Smoke! Coming from Dr. Griswold's office and a horrid stench of burnt meat ....
The doctor has received a taste of his own shock treatment.
And all the patients' files have gone up in flames.
Where are the patients?
Where's Bruce?
As it turns out, three of the escapees are fairly harmless and the killer picks them off in quick succession ("it's worse than the Tate - La Bianca murders") and, needless to say, prime suspect Bruce isn't among them. Say goodbye to Jack Lorch, real estate swindler and alcoholic: Edna Drexel, a subnormal forty year old, whose parents put her away when she became too exhausting: Tony Rodell, "pop and rock star" committed because, according to Lieut. Franklyn Barringer, he was "hooked. Freaked out on speed". Actually, Bloch seems to believe that amphetamines are the root of all this long hair evil: "I don't have to tell you what a speed freak's capable of .... when you're dealing with a speed freak, anything's possible". When Rodell is torn apart by his pet Rottweillers, it's because "someone turned those dogs on with speed". Sean has noticed elsewhere that the-man-who-wrote-
Psycho had a down on beats and it's glaringly obvious he didn't think much of hippies or rock musicians.
Lieutenant Barringer and his men know there was a fifth inmate, but they're so sure that Bruce Raymond is the killer they don't give much thought to patient X, especially after that nasty incident on the roof.

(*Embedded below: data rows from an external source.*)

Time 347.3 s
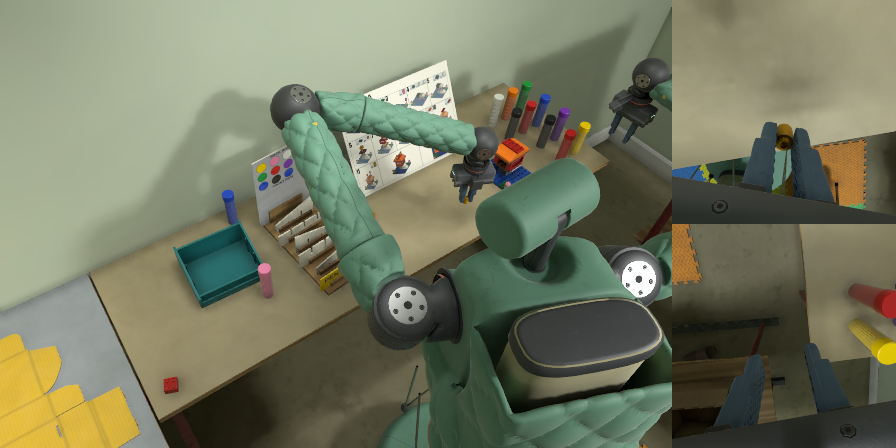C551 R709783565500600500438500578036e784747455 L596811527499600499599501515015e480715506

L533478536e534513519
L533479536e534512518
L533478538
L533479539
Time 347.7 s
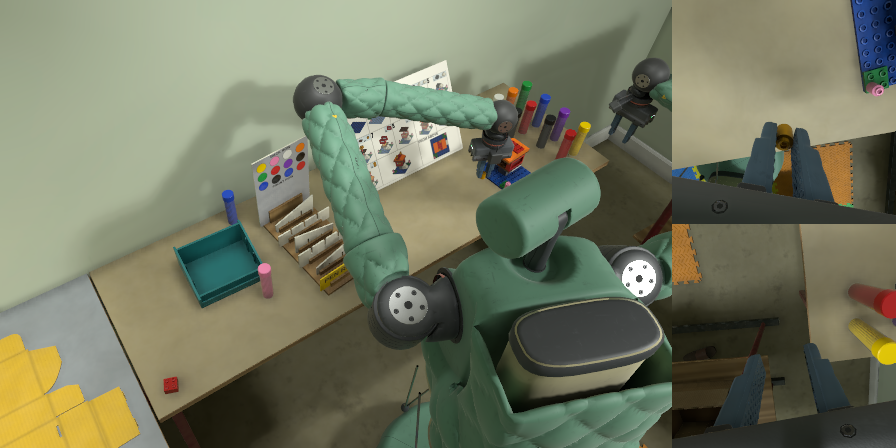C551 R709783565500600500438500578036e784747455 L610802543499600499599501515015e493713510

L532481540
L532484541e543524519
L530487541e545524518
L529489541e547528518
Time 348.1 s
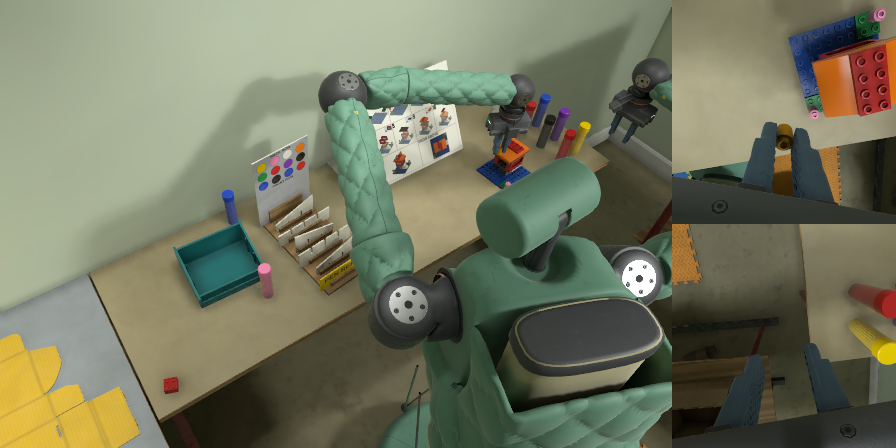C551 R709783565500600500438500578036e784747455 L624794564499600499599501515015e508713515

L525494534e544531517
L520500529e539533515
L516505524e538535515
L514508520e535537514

Nor do they take into account Karen's unswerving loyalty to her husband which is putting all their lives at risk .....
Bloch rated
Night-World among the five of his own novels he was fondest of and, despite a too-convenient ending, it's well worth your time. It also helps that it's surely the author's most Groovy Age moment. Pop Culture references abound - the Zodiac killer: zombified long hairs grumbling about the "fuzz": "Look, Mom - is that a real hippie?": hot pants. The chapter devoted to Tony Rodell name-checks three hot imaginary bands - The Up Yours, The Wall-To-Wall Sewer and Stockyard Slim & The Pigs - while a record shop on Sunset Strip is running a promotion for the album
1971's Oldies But Goodies). Best of all are Bloch's lapses into his approximation of hipster speak (Chapter 14) and:
"In the foreground, arms folded defiantly across his bare chest, a scowling young man with shaggy hair tumbling across his forehead, the slitted stare of his heavy-lidded eyes suggesting the acid-head. Striped trousers, very tight in the crotch, just suggesting.

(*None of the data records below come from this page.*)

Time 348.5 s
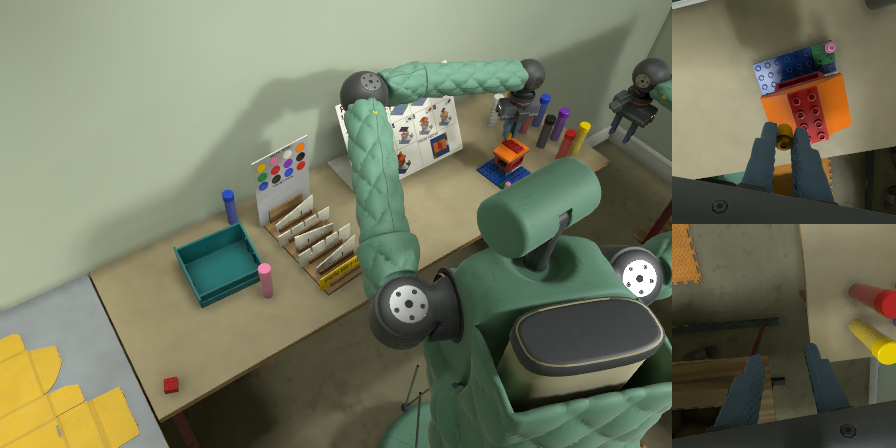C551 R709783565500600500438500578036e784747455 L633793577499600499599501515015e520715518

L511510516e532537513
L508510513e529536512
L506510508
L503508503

Behind him, the girl — all angularity and elbows, hands on hips and legs out-thrust. Long straight hair strand-strung on either side of exaggeratedly high cheekbones and sullen slash mouth. The young witch, suffering from malnutrition or stardom in an Andy Warhol film.

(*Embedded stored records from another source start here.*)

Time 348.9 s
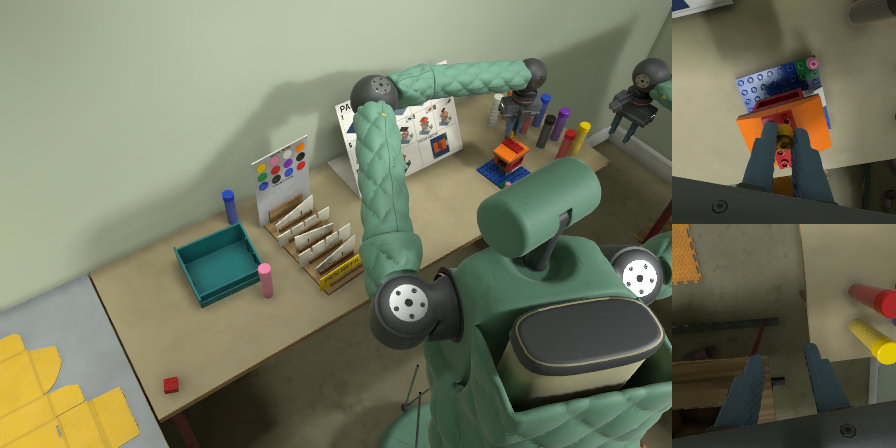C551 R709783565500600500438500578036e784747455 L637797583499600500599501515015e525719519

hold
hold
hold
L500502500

Midway between the two, a chopper or bike. Not a motor-cycle — only the pigs ride motorcycles;
we ride hogs.
Karen made a mental note of the distinction: pigs are bad, hogs are good. If she referred to the machine at all in the copy block, she must remember that. On the other hand, the ad was for the striped pants, and she'd better concentrate on the chandise. She began to run through phrases, discarding as she went. Dig, bag, with it, doing your thing - last year's vocabulary, but a dead language today. And the New Generation was presently known as the Beautiful People. Their clothes would be heavy, or funky. Gear."